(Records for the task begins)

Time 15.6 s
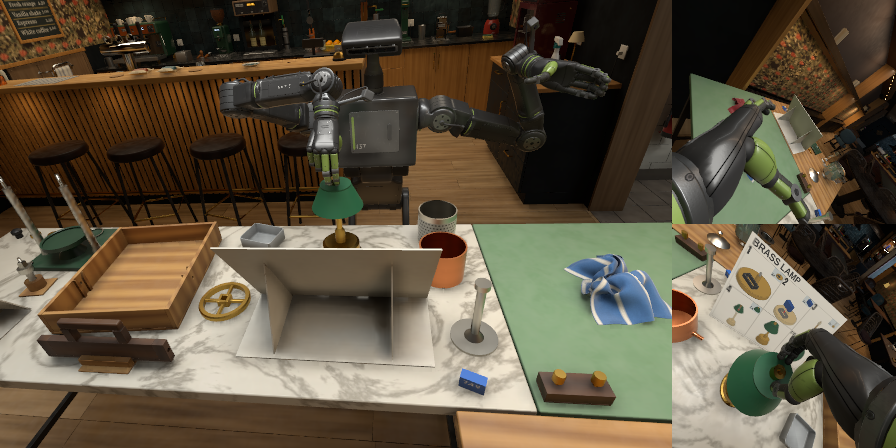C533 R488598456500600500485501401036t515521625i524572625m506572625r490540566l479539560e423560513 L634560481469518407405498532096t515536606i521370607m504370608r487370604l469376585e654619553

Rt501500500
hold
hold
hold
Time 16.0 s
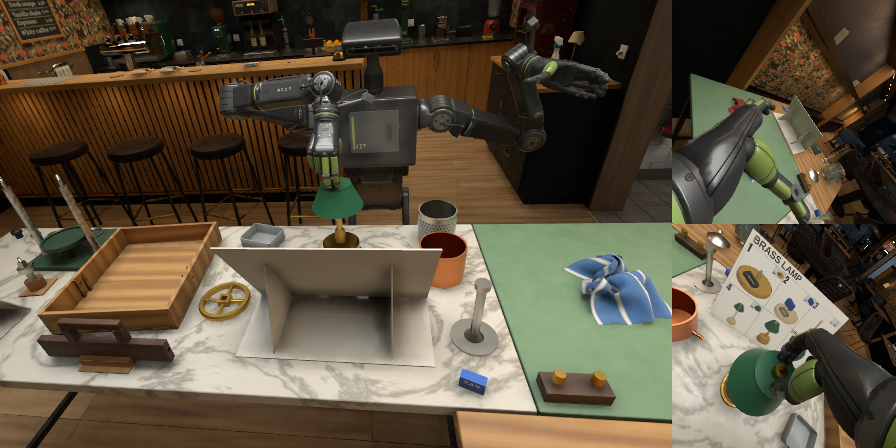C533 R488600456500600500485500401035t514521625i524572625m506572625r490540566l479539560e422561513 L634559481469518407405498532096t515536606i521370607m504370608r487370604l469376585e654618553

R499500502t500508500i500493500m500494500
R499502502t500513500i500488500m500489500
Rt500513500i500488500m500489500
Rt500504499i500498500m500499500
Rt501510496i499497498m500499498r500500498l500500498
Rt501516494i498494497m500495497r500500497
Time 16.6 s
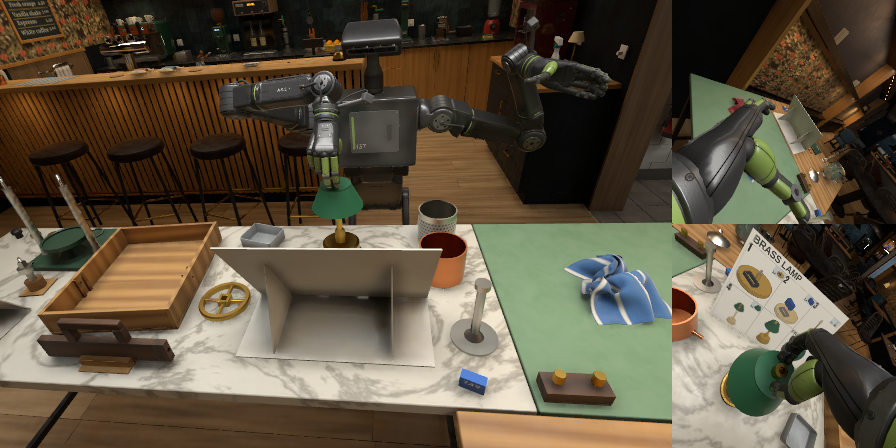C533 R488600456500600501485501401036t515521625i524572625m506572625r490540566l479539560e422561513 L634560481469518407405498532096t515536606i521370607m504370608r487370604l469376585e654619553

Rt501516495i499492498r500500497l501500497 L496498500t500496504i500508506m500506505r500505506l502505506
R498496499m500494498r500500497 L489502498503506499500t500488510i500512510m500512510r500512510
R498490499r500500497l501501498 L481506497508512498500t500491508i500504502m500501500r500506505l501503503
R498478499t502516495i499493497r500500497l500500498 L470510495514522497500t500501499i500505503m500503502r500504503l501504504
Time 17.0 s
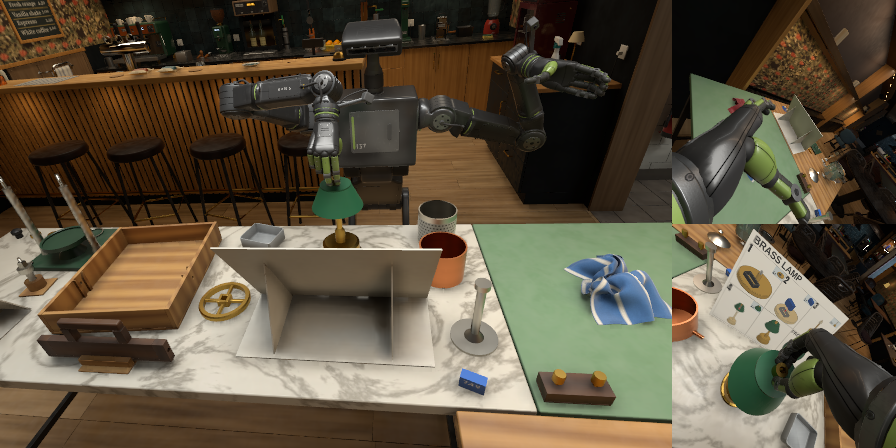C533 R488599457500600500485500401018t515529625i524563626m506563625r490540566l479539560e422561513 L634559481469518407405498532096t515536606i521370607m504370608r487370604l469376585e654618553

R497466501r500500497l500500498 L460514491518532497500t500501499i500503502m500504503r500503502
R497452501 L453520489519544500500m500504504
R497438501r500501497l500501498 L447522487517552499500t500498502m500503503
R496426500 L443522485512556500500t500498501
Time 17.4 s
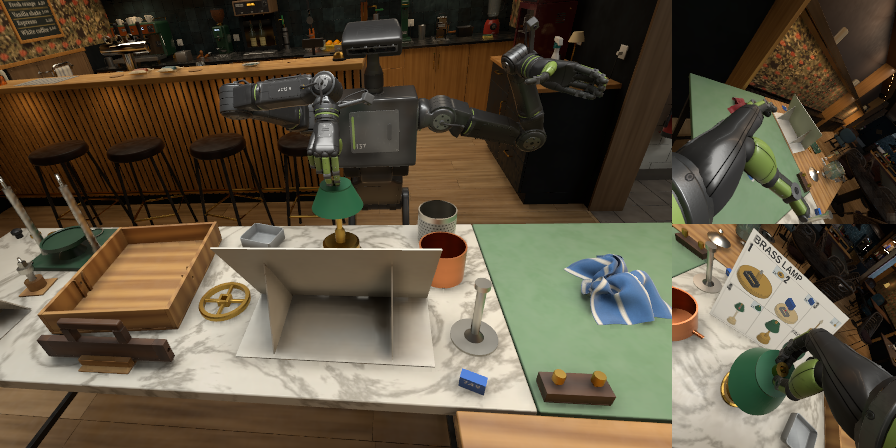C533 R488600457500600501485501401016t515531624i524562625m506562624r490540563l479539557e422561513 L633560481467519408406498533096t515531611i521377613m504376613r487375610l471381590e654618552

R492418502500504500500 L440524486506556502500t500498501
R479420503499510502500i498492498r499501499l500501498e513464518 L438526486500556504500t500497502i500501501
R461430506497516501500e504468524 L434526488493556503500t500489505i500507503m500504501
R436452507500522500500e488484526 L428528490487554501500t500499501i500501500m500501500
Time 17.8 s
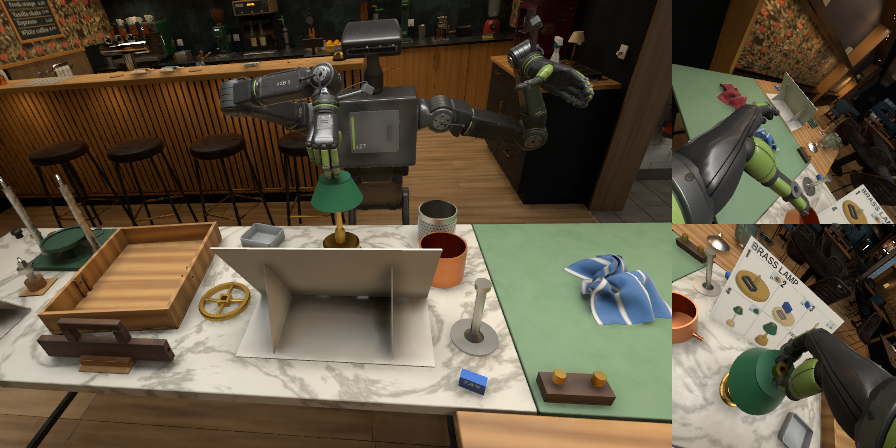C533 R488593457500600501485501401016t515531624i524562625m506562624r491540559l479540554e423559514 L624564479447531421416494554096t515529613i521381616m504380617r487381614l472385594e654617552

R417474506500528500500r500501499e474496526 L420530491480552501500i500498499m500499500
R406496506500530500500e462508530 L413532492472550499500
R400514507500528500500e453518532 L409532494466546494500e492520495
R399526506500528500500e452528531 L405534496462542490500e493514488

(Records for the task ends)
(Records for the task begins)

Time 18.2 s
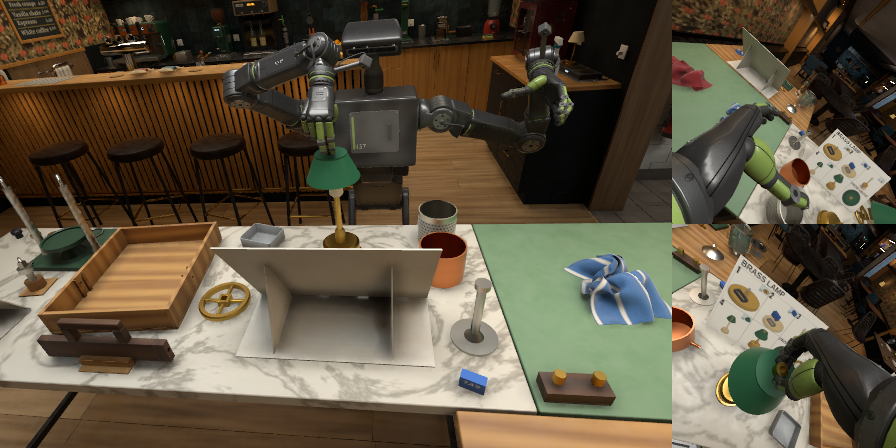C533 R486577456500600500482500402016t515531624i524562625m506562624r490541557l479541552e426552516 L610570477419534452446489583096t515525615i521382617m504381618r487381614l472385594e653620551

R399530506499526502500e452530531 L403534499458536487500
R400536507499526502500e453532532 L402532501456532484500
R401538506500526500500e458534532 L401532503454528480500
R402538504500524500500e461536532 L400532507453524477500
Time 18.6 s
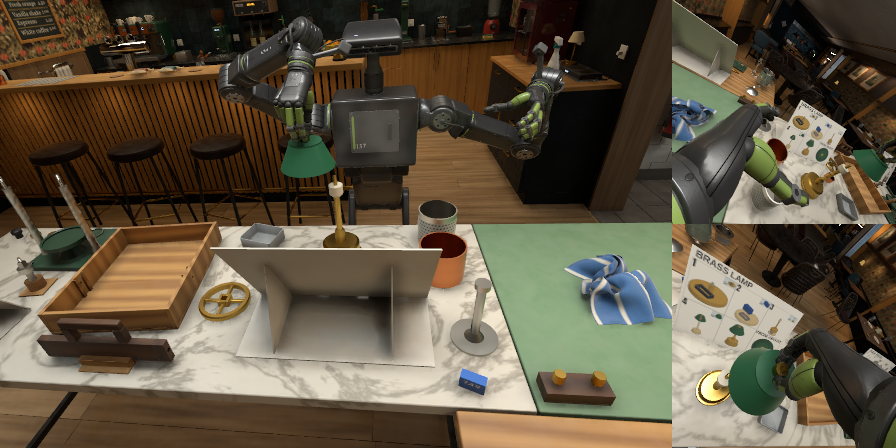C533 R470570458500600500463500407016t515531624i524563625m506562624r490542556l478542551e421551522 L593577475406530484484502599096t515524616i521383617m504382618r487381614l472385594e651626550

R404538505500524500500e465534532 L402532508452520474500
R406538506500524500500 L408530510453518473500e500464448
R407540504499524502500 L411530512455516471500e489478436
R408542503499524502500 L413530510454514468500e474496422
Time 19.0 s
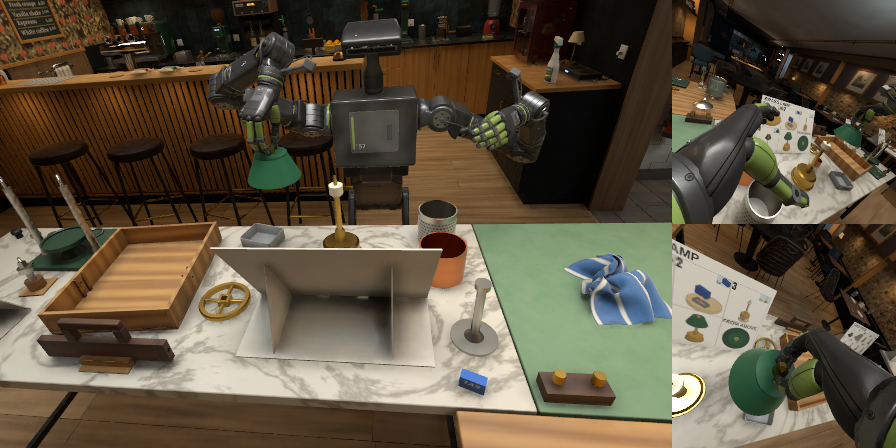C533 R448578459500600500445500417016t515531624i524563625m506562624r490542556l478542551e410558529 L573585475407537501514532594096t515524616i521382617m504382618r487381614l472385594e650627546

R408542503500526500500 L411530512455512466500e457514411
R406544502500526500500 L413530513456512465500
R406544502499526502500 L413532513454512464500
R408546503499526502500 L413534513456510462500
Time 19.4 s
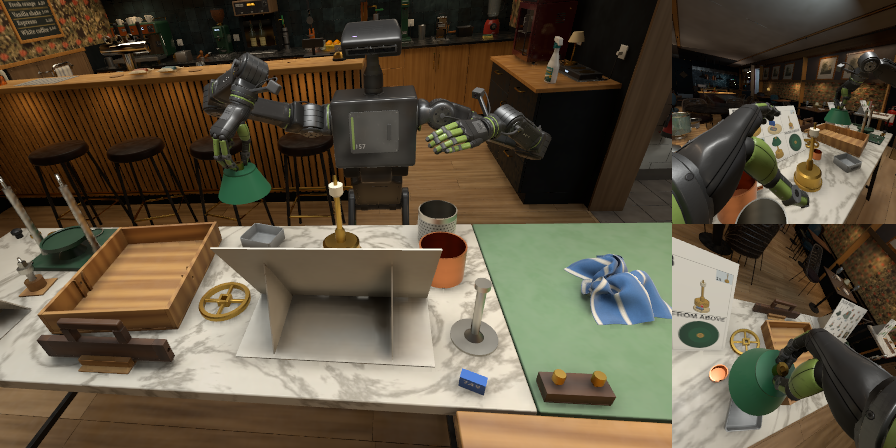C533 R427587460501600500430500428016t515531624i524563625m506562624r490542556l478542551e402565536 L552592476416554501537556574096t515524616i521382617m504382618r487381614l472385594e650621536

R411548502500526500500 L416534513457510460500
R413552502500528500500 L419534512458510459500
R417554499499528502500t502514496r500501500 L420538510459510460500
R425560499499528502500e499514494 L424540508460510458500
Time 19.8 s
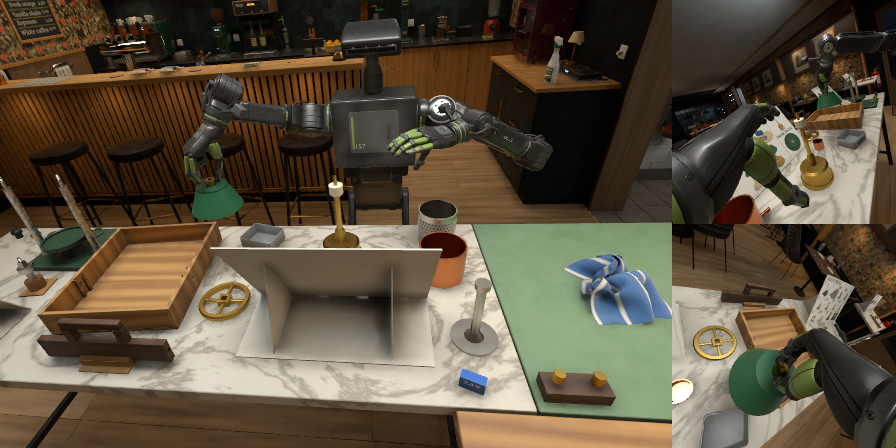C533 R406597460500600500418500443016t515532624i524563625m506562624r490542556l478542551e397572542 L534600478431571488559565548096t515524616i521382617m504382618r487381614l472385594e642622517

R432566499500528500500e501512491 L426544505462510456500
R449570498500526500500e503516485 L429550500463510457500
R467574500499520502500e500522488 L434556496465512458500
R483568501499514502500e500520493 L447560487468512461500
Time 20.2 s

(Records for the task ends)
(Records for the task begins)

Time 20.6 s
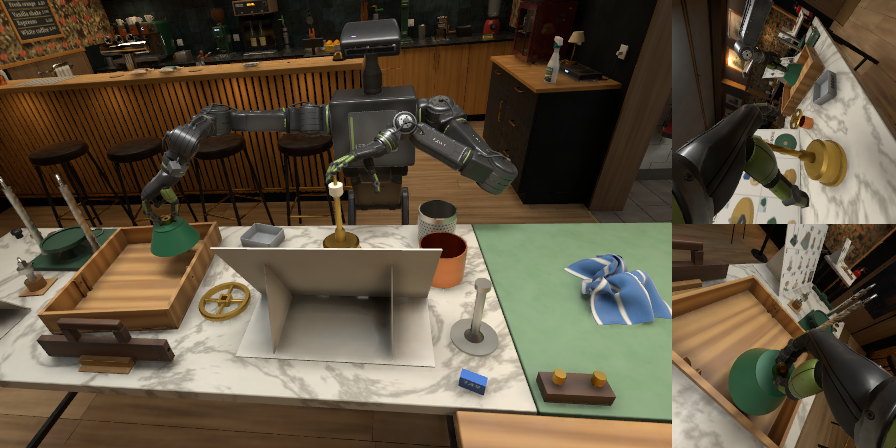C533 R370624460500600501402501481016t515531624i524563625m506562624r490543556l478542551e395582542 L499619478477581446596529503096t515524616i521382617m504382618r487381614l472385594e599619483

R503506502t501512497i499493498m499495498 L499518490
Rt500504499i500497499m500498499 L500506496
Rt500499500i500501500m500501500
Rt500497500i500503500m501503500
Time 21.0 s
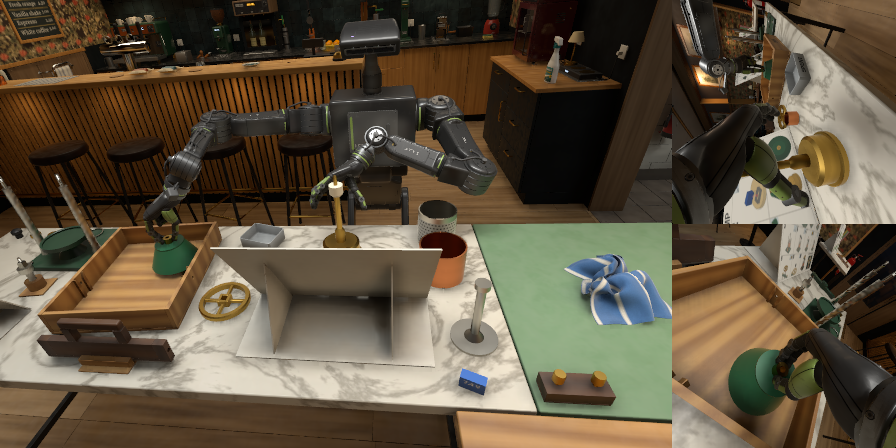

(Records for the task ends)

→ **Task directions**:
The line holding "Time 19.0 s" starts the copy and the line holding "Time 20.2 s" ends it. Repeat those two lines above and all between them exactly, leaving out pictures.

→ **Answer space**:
Time 19.0 s
C533 R448578459500600500445500417016t515531624i524563625m506562624r490542556l478542551e410558529 L573585475407537501514532594096t515524616i521382617m504382618r487381614l472385594e650627546

R408542503500526500500 L411530512455512466500e457514411
R406544502500526500500 L413530513456512465500
R406544502499526502500 L413532513454512464500
R408546503499526502500 L413534513456510462500
Time 19.4 s
C533 R427587460501600500430500428016t515531624i524563625m506562624r490542556l478542551e402565536 L552592476416554501537556574096t515524616i521382617m504382618r487381614l472385594e650621536

R411548502500526500500 L416534513457510460500
R413552502500528500500 L419534512458510459500
R417554499499528502500t502514496r500501500 L420538510459510460500
R425560499499528502500e499514494 L424540508460510458500
Time 19.8 s
C533 R406597460500600500418500443016t515532624i524563625m506562624r490542556l478542551e397572542 L534600478431571488559565548096t515524616i521382617m504382618r487381614l472385594e642622517

R432566499500528500500e501512491 L426544505462510456500
R449570498500526500500e503516485 L429550500463510457500
R467574500499520502500e500522488 L434556496465512458500
R483568501499514502500e500520493 L447560487468512461500
Time 20.2 s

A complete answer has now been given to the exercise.